• Histórias para o meu avô


    Já escrevi em vários lugares que devo à minha mãe a paixão pela leitura e à minha professora primária a paixão pela escrita. Mas houve alguém na minha vida de quem nunca falei e que também contribuiu significativamente para o meu desejo de me tornar uma escritora: o meu avô.

    O meu avô foi das pessoas que mais gargalhadas me arrancou durante a infância. Para ele, os netos eram uma festa e tudo valia: pô-los a rir, pô-los a chorar, virá-los de cabeça para baixo ou molhá-los com a mangueira, mesmo que fosse Inverno. Mas mais importante que tudo, foi ele quem me ensinou a usar a imaginação.

    É que um passeio com o meu avô pela Mata da Machada, não era um simples passeio: era uma corrida no meio de uma floresta cheia de perigos. "Cuidado!
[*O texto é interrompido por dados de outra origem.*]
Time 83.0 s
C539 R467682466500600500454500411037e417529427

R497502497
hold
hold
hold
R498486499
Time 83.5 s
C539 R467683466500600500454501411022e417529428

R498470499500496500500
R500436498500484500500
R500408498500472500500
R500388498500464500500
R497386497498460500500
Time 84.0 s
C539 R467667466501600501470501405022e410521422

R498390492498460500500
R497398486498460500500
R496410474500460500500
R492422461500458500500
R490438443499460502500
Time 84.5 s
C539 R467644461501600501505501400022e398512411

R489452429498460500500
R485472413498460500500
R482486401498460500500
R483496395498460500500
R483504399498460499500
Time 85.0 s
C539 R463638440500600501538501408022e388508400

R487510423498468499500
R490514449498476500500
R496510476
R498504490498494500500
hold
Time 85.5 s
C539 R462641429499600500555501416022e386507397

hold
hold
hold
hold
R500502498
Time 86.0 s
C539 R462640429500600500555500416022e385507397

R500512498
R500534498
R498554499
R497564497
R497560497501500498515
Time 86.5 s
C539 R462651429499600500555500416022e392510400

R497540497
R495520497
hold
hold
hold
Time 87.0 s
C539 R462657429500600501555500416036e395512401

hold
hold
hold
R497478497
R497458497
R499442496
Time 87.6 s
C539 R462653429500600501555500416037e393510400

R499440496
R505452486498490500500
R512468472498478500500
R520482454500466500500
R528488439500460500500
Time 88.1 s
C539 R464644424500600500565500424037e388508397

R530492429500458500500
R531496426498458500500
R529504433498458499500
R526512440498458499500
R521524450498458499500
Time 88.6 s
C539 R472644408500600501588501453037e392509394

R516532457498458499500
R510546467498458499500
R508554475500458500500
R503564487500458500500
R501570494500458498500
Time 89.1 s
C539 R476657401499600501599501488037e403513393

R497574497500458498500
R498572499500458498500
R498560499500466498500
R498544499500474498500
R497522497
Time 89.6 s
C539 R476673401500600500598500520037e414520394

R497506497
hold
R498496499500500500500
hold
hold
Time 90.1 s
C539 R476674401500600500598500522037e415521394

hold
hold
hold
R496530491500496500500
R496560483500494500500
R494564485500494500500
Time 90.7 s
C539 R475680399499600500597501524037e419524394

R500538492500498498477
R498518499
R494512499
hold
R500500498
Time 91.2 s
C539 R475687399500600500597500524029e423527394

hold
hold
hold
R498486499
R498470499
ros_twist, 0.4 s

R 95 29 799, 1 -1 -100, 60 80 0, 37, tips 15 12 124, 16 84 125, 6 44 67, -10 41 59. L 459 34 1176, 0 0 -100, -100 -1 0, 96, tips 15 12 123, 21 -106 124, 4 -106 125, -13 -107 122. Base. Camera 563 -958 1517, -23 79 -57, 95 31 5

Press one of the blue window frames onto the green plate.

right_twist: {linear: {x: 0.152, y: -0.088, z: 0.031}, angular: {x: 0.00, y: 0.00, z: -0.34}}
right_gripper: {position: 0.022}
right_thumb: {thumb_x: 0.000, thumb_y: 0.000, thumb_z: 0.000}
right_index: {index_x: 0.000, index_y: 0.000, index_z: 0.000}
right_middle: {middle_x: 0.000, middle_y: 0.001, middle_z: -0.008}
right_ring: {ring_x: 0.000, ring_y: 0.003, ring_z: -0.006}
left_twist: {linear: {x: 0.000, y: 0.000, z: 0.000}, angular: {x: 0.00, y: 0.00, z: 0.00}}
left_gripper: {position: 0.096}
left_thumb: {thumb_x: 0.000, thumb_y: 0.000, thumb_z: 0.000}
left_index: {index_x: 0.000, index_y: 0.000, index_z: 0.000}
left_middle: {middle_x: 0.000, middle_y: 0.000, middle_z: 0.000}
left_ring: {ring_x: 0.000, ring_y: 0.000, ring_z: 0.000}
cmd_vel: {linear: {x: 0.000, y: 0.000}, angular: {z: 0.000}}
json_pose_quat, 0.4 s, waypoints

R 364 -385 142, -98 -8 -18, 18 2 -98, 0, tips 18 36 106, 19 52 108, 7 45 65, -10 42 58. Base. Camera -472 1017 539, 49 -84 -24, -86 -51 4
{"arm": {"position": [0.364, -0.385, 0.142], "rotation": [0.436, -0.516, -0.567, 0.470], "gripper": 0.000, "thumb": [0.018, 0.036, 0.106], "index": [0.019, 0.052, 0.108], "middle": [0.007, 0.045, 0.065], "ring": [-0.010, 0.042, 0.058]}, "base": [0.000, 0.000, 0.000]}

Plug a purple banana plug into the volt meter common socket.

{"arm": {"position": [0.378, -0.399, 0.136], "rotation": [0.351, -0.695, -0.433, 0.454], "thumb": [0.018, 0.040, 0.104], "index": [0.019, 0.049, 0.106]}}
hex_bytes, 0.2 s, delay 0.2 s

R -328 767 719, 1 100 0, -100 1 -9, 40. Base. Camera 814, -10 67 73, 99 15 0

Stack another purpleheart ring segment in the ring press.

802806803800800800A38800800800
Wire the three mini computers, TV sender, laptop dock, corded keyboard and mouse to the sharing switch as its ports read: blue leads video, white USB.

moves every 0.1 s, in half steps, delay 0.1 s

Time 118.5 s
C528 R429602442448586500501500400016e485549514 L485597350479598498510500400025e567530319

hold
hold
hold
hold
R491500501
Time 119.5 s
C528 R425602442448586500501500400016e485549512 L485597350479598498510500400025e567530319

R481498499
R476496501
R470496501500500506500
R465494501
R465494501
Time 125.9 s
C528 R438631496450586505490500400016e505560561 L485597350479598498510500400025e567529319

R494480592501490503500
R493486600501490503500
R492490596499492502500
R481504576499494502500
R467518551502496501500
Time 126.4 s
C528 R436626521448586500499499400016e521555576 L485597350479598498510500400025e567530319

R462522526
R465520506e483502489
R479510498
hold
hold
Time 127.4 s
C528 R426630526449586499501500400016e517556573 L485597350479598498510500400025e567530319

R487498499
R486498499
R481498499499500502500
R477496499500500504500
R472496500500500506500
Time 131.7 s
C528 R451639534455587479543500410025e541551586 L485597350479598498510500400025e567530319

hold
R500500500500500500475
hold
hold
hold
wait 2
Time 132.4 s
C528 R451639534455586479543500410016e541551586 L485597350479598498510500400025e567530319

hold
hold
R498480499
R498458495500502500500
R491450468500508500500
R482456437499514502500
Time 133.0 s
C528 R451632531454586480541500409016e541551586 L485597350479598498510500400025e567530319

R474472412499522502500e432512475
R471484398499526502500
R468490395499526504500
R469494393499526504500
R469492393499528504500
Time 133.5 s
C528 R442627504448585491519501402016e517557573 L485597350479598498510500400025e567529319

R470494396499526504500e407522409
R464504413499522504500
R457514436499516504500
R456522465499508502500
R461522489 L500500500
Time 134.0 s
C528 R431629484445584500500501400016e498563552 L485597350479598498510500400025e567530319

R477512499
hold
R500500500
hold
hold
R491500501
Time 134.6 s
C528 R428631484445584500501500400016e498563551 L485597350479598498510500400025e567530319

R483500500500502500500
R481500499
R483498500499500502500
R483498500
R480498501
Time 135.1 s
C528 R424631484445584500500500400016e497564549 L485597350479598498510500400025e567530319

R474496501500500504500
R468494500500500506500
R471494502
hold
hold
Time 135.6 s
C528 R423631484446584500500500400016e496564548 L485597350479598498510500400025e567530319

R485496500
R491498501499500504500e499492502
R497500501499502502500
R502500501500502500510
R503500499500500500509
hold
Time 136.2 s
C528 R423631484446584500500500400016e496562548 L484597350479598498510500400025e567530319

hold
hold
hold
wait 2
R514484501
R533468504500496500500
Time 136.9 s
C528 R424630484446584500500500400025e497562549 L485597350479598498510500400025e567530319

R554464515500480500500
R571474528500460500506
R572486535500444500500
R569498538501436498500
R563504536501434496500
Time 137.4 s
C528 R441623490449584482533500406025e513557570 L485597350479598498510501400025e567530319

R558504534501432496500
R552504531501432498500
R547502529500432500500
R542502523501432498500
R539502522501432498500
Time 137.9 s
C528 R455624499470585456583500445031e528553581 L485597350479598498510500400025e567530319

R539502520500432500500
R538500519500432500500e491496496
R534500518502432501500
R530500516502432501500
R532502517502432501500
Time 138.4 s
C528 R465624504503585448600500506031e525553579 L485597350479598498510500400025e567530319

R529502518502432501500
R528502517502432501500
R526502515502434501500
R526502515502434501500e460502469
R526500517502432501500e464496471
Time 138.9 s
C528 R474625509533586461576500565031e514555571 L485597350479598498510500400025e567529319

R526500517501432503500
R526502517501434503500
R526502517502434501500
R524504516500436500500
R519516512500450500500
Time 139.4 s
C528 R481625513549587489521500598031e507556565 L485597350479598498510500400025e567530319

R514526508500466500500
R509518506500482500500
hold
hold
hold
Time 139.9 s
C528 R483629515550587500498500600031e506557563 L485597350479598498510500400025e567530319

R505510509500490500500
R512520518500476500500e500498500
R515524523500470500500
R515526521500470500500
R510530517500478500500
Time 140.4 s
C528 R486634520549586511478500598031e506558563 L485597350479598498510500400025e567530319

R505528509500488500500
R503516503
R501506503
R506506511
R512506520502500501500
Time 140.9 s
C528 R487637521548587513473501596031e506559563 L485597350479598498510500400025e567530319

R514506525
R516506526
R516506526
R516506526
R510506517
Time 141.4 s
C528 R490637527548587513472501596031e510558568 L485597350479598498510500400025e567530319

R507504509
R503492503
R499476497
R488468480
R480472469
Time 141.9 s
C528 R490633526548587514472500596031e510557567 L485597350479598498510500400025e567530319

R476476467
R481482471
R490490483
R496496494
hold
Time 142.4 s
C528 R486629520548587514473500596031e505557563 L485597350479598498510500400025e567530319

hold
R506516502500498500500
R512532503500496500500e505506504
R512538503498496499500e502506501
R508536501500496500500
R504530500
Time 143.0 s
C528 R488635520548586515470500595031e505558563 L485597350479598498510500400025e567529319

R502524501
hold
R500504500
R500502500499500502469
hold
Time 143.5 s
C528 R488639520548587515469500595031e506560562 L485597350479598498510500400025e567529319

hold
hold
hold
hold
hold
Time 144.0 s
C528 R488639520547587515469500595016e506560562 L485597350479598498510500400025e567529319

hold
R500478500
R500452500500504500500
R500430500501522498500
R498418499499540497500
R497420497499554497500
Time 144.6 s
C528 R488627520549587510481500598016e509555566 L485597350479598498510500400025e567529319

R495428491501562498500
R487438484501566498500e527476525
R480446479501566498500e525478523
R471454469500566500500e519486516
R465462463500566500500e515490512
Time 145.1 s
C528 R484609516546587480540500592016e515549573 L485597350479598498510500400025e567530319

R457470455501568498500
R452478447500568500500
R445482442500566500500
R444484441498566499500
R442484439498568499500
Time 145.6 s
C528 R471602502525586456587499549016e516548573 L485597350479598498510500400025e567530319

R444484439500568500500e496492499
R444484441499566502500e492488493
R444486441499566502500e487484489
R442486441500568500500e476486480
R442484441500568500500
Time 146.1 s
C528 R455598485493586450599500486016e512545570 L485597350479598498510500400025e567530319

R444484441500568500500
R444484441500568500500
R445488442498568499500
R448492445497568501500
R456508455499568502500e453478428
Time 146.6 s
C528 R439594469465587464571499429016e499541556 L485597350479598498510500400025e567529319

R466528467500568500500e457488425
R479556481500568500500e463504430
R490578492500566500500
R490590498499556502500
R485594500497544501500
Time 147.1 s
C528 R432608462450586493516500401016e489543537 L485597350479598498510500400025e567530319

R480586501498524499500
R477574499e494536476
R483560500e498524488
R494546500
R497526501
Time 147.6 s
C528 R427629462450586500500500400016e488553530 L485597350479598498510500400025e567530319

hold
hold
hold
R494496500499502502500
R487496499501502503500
Está ali um leão!", gritava de repente. "Pára! Isso são areias movediças!", alertava, obrigando-nos a saltar por cima de uma poça de lama. "Sem rir, sem chorar!" e lá íamos nós atrás dele, esfolados, enlameados e profundamente felizes.

    E os Domingos de manhã, quando dormíamos lá em casa? O edredon transformava-se num café e nós os empregados que servíamos o pequeno almoço. "Ai, que porcaria! O café está frio!" e lá íamos nós, para baixo do edredon, preparar outro. "Mas o que é isto? O café tem sal!" e lá pedíamos desculpas, voltando para o fundo da cama às gargalhadas.

    Na praia, íamos caçar gambozinos e voltávamos com o balde cheio de caranguejos, o barquinho de borracha era um navio no meio da tempestade e as pernas dele uma ponte para passarmos por baixo e aprendermos a dar mergulhos (sem a mão no nariz!).

    Até foi o meu avô quem baptizou o meu amigo imaginário! Sim, Perana não é um nome que uma menina de cinco anos inventasse. Mas ao contrário dos outros adultos, que se riam das minhas conversas com o meu amigo invisível, o meu avô fazia-me perguntas sobre ele e obrigava-me a inventar histórias atrás de histórias acerca do que ele me dizia. Vendo bem, foi o meu avô que me ajudou a construir a minha primeira personagem, antes mesmo de saber ler ou escrever.

    Tenho pena de muitas coisas que não vivi nos últimos vinte anos ao lado do meu avô. Tenho pena que não tenha conhecido o meu marido e os meus filhos. Que não tenha estado no meu casamento, no meu final de curso e em tantos outros momentos marcantes da vida. Tenho pena de não poder abraçá-lo nem deitar-me na sua cama a conversar, como fizemos tantas vezes. Mas a coisa de que tenho mais pena é que ele não tenha assistido ao momento em que as minhas histórias, aquelas que ele ajudou a escrever por tanto ter exercitado o músculo da minha criatividade, se tornaram livros de verdade.

    Pode ser que aquela ideia reconfortante de que os nossos mortos estão a assistir às nossas vidas, lá onde se movem os espectros, seja real. Mesmo que não seja, uma coisa é certa: o meu avô vive dentro de mim há precisamente vinte anos e, enquanto assim for, continuarei a inventar histórias para lhe contar.